Bio   Pubs   Gigs   Library  

Pardis Noorzad

As an executive at Carbon Health, I built a world-class Data Science function driving data infra, data privacy, data analytics, and machine learning initiatives at the company. We published the first ever open clinical data repository. We shared some of our work at AI Summit Silicon Valley 2020.

I led Connect Data Science at Twitter—covering Search, Trends, Explore, Events, Topics, Notifications, and Video. I reestablished the Product Data Science function at the company, ushering its expansion for the first time in four years.

At Paytm Labs, I designed and built a fully automated fraud detection engine for Paytm—the P2P payments and marketplace app serving India. As an early employee at Rubikloud, I proposed and built a promotions allocation system for retailers, the company's flagship product up to its acquisition.

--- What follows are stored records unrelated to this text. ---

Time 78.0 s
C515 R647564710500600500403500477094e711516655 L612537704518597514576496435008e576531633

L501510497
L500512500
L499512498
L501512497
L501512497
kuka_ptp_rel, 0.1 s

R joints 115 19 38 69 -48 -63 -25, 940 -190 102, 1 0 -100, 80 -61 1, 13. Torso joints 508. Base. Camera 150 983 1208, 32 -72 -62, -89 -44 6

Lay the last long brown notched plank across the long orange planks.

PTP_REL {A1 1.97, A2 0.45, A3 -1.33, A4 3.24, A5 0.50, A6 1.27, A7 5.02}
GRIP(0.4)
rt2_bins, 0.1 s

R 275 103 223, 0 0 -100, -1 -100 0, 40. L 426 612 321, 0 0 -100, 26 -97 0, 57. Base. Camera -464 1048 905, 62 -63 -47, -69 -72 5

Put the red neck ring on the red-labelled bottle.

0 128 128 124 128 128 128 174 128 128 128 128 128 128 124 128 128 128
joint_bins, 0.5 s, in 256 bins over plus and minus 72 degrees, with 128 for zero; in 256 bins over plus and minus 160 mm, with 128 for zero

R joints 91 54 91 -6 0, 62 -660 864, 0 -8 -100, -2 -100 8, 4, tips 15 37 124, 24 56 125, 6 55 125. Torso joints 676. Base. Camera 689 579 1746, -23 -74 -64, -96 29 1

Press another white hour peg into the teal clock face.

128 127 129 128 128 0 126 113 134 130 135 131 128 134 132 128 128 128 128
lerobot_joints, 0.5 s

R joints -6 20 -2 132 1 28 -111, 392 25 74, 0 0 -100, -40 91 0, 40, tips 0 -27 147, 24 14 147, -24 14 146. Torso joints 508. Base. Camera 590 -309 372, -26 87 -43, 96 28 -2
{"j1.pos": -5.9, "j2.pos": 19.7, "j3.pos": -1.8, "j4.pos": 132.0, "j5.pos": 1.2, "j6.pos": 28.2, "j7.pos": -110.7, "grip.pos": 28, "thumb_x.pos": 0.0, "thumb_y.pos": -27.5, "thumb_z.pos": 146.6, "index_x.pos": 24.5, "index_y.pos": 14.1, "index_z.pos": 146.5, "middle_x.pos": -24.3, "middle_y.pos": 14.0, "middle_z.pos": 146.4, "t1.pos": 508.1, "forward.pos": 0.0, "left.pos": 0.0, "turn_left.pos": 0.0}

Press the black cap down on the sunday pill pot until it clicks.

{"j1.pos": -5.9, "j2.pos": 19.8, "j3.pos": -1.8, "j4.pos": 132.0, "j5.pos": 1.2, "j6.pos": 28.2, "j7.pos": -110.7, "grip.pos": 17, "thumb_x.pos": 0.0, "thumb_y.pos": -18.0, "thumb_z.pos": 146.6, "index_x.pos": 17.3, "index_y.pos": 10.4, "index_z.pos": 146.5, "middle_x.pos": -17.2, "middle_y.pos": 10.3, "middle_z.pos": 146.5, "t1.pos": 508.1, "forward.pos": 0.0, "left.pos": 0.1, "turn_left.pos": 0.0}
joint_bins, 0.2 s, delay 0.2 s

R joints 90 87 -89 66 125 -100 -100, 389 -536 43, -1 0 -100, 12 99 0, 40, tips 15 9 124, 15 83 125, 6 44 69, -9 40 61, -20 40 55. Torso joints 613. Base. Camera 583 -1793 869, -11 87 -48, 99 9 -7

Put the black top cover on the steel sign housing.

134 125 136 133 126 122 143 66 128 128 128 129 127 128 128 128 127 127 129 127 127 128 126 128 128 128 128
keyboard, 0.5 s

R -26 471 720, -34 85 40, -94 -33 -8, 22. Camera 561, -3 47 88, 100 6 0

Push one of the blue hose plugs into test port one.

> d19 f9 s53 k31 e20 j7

I studied random graph models of online social networks at Ryerson University. At Amirkabir University, I published on music genre recognition and sparse linear classifiers with Bob L. Sturm. I hold a degree in Software Engineering from the University of Tehran, where I served as ECE Representative for three years. I also served on the Ryerson Senate for a year, working closely with Sheldon Levy.

In June 2020, I sat down with Grant Ingersoll for a podcast episode. Thanks to Grant, the episode has turned into a good review of my work history.

⟢  ⟡  ⟣

Below is the bio I use for conferences and podcasts.

Pardis Noorzad is a data science executive with over 14 years of experience building effective teams and quality software products. Most recently she built the Data Science function at Carbon Health, driving data initiatives across all products and services of the 1500-person company. Before that, Pardis led Connect Data Science at Twitter, covering 80% of consumer products. At Twitter, she played a pivotal role in reestablishing the Product Data Science function and instituting best practices. In addition to healthcare and social media, Pardis has held data science and engineering positions in fintech and in e-commerce.